The 2025 federal budget is not just a fiscal plan. It is a vision for the future. It reflects our commitment to building a country where every citizen, every community and every region can thrive. It shows that solidarity, responsibility and innovation are the foundation of Canadian progress. With this budget, our Liberal government is confirming its commitment to building a stronger, fairer and more sustainable Canada.

Together, let us continue to build a future where generations to come can live in prosperity, security and confidence.
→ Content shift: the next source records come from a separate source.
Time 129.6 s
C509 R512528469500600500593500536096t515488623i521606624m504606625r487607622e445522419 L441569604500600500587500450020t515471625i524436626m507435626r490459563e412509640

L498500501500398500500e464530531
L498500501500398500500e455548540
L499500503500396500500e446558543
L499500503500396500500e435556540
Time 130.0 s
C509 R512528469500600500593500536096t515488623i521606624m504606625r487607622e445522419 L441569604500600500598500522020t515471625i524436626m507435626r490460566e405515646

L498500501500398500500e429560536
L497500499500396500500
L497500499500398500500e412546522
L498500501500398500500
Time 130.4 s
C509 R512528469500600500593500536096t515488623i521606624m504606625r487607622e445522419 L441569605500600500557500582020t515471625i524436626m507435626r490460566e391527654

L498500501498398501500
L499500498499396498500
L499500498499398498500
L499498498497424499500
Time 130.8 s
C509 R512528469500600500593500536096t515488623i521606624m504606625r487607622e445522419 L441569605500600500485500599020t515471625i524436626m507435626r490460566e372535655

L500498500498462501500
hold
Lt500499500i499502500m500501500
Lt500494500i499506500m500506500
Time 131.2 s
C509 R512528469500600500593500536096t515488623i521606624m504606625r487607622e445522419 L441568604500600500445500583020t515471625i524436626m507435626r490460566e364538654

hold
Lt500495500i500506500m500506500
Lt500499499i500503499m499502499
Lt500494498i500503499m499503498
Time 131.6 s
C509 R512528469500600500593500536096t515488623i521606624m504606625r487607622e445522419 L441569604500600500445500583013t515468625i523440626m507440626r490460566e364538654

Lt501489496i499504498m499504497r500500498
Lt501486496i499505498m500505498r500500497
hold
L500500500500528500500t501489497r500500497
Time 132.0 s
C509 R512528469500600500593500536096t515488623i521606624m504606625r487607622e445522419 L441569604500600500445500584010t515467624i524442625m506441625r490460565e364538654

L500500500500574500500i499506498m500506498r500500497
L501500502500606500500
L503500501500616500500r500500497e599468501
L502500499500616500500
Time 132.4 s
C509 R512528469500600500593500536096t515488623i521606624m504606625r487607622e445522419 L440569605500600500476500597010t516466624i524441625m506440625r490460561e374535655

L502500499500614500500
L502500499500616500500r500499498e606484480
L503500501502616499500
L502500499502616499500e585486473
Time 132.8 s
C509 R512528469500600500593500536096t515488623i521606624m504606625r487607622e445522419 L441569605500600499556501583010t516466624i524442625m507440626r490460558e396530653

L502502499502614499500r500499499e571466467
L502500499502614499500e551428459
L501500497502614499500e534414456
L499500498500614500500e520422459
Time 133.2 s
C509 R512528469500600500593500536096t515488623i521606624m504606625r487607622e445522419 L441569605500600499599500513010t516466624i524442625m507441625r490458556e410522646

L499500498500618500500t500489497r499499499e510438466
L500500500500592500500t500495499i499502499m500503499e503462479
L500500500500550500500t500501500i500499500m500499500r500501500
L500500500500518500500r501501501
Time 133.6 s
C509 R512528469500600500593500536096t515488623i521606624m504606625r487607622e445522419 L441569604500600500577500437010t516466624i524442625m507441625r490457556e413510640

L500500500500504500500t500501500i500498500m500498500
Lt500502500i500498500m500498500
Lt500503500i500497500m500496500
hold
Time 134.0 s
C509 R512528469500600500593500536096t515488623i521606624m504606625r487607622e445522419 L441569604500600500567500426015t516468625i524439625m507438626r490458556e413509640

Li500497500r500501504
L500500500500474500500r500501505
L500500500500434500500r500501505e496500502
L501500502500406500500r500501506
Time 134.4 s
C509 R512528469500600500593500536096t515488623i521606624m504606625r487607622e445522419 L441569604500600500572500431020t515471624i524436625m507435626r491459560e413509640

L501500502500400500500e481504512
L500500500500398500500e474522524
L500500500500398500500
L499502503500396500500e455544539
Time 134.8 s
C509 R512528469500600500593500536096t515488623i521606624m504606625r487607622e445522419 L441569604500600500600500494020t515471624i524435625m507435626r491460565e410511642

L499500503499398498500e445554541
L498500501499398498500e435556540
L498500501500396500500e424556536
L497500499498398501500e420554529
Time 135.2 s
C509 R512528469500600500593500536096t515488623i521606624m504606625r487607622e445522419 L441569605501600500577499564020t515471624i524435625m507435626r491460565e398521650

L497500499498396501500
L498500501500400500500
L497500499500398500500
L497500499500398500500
Financial Statement of Minister of FinanceThe BudgetGovernment Orders

5:45 p.m.

Bloc

Jean-Denis Garon Bloc Mirabel, QC

Mr. Speaker, earlier in the debate, my colleague from Montcalm explained that this budget represents a disengagement from health care funding because the health transfer could potentially increase more slowly than the costs of the system. In response, the member for Bourassa, the great intellectual, and the member for Trois‑Rivières, the great diplomat, shouted names at the member for Montcalm, saying that he was wrong. I know that my colleague from Montcalm knows that what he said is true, and he knows what disengagement is: it is when a transfer increases at a slower pace than the costs of the system. We know this because it gets taught in introductory CEGEP courses and university intro to economics courses.

I would like to know whether my colleague from Alfred-Pellan will explain to his colleagues why, technically speaking, this is a disengagement from health care. Does he perhaps think we should freeze the salaries of a couple of Liberal MPs for a couple of years to show them what happens when sums of money are not indexed?